Oggi questi doni della natura ci ricollegano direttamente al cosiddetto foraging (ci può essere d’aiuto l’Atlante gastronomico delle erbe di Andrea Pieroni): un’attività vecchia quanto l’uomo e che è stata custodita per secoli dalle donne, vere conoscitrici delle proprietà e dei sapori di ciò che spontaneamente la natura ci offre. Oltre la natura, l’intelligenza e il savoir-fair di generazioni ci consegnano anche prelibati e originali dolci di più semplice fattura, senza sfoggio di molti ingredienti e creme, destinati a ricordare il carattere penitenziale della Quaresima. 

Dolci semplici della tradizione

Ogni regione ne vanta un’ampia scelta: dai friulani, di forma romboidale, senza uova e burro, con una grattata di scorza di limone, ai toscani di colore scuro, dato dallo zucchero caramellato, per ricordare il lutto della Chiesa per la morte di Cristo e dalle forme caratteristiche la A (alfa), la O (omega) e la M di “memento”.

Mandorle e scorza d’arancia caratterizzano i dolci siciliani conosciuti in provincia di Trapani come taglian’cozzi. Poi ci sono gli invitanti genovesi ricoperte di glassa la cui origine è attribuita alle suore agostiniane o gli austeri lucani (altre preparazioni su I dolci delle feste, Slow Food Editore).

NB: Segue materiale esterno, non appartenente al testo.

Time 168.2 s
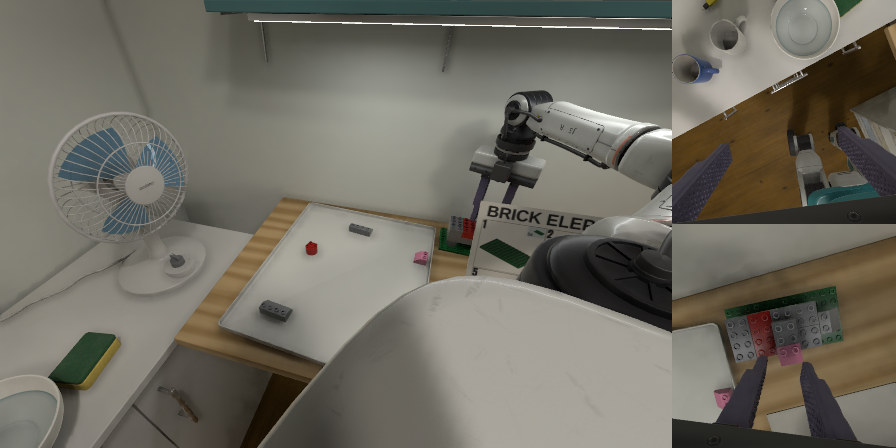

Prodotti che hanno loro radici profonde nella tradizione rurale come molti simboli che caratterizzano questo periodo, ad esempio la luna e le uova. 

Tempo di pace e rinnovamento della vita

Mentre le altre date delle festività religiose sono fisse, quella della Pasqua varia ogni anno ed è calendarizzata nella prima domenica che segue la luna piena dopo l’equinozio di primavera. Il risveglio della natura coincideva anche con il risveglio delle comunità. Sono di questo periodo molti rituali che avevano la funzione di mantenere e rafforzare la vita delle realtà rurali dopo il torpore invernale. Ed è in questo contesto che si inseriscono usanze come la questua delle uova – simbolo di fecondità perché embrioni della vita – che, sul finire del periodo quaresimale, si effettuava nelle cascine lontane dai centri abitati al fine di ricostruire la socialità del paese depotenziata dall’isolamento invernale.

Tra queste, la più diffusa (e ancora attiva) almeno tra le colline di Langa e Roero, è il Canté j’euv (Cantare le uova): gruppi di giovani, nel cuore della notte, passano di cascina in cascina, cantando e ballando, ricevendo in cambio delle uova o altri prodotti della campagna. Non solo risveglio della natura, quindi, ma anche inclusione e dialogo tra realtà diverse, tempo di pace, di rinnovamento della vita, che caratterizzavano le comunità rurali: aspetti di cui abbiamo estrema necessità in questo periodo storico.